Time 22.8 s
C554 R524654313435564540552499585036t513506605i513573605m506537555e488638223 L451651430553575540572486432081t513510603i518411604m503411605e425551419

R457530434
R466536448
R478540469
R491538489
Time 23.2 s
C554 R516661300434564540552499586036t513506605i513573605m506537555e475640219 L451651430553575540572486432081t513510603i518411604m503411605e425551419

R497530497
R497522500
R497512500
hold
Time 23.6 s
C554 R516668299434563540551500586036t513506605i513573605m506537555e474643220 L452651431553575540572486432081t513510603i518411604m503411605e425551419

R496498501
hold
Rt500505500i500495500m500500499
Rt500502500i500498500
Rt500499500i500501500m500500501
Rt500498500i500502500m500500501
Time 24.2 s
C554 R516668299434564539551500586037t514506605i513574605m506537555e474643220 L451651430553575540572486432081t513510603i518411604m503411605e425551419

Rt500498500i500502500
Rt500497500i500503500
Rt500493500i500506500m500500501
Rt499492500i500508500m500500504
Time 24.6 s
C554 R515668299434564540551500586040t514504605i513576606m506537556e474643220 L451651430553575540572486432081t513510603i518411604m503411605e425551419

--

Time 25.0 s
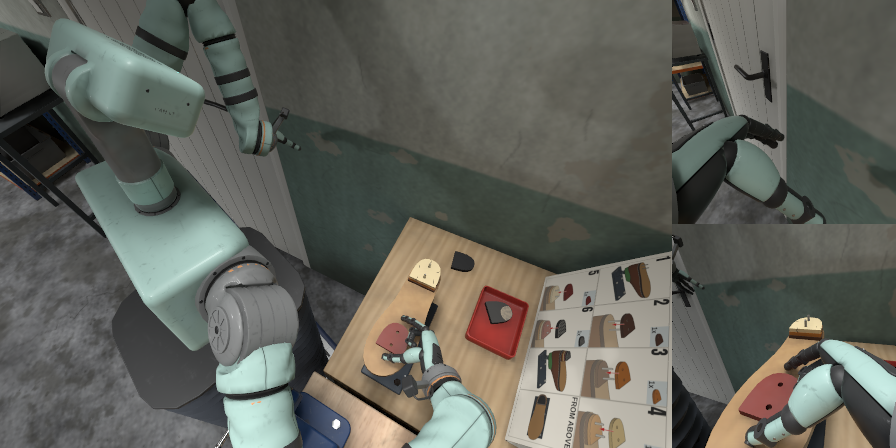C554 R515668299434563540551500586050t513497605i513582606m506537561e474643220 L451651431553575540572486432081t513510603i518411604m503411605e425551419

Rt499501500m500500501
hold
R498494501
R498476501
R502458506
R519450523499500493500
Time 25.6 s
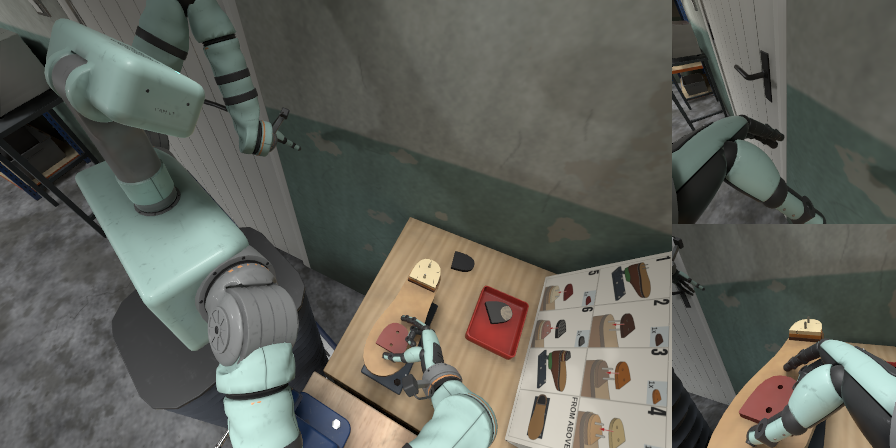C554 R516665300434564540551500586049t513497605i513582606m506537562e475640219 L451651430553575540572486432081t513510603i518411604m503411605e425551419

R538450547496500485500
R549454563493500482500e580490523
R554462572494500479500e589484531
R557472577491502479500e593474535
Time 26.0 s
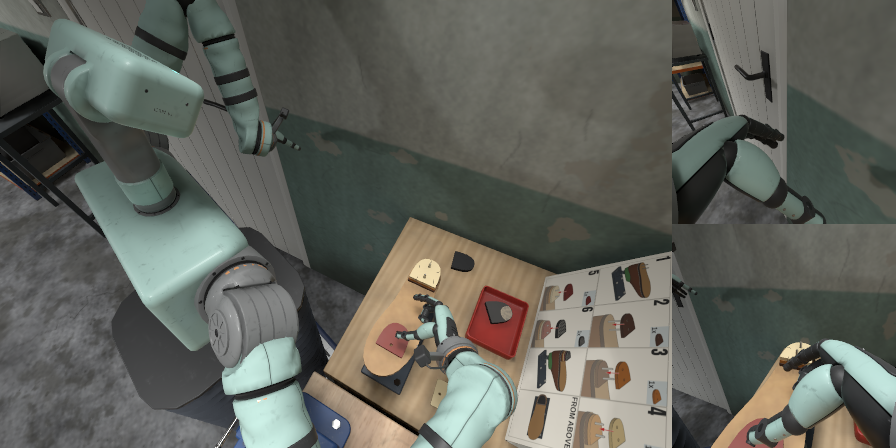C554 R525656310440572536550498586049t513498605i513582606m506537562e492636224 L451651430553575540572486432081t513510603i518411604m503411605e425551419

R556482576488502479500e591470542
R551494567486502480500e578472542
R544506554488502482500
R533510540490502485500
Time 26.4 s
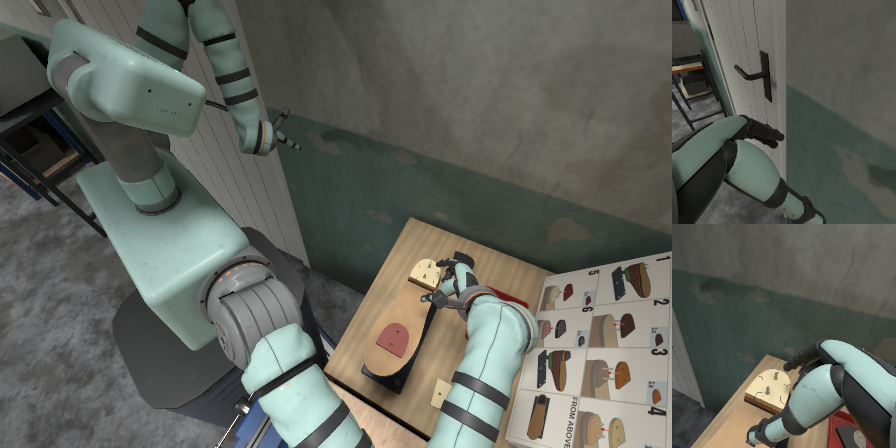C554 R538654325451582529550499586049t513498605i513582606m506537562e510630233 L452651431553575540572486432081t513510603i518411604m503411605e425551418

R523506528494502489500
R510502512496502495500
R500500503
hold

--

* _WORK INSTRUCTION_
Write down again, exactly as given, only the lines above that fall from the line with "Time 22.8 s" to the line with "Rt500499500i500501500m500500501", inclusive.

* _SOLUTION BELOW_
Time 22.8 s
C554 R524654313435564540552499585036t513506605i513573605m506537555e488638223 L451651430553575540572486432081t513510603i518411604m503411605e425551419

R457530434
R466536448
R478540469
R491538489
Time 23.2 s
C554 R516661300434564540552499586036t513506605i513573605m506537555e475640219 L451651430553575540572486432081t513510603i518411604m503411605e425551419

R497530497
R497522500
R497512500
hold
Time 23.6 s
C554 R516668299434563540551500586036t513506605i513573605m506537555e474643220 L452651431553575540572486432081t513510603i518411604m503411605e425551419

R496498501
hold
Rt500505500i500495500m500500499
Rt500502500i500498500
Rt500499500i500501500m500500501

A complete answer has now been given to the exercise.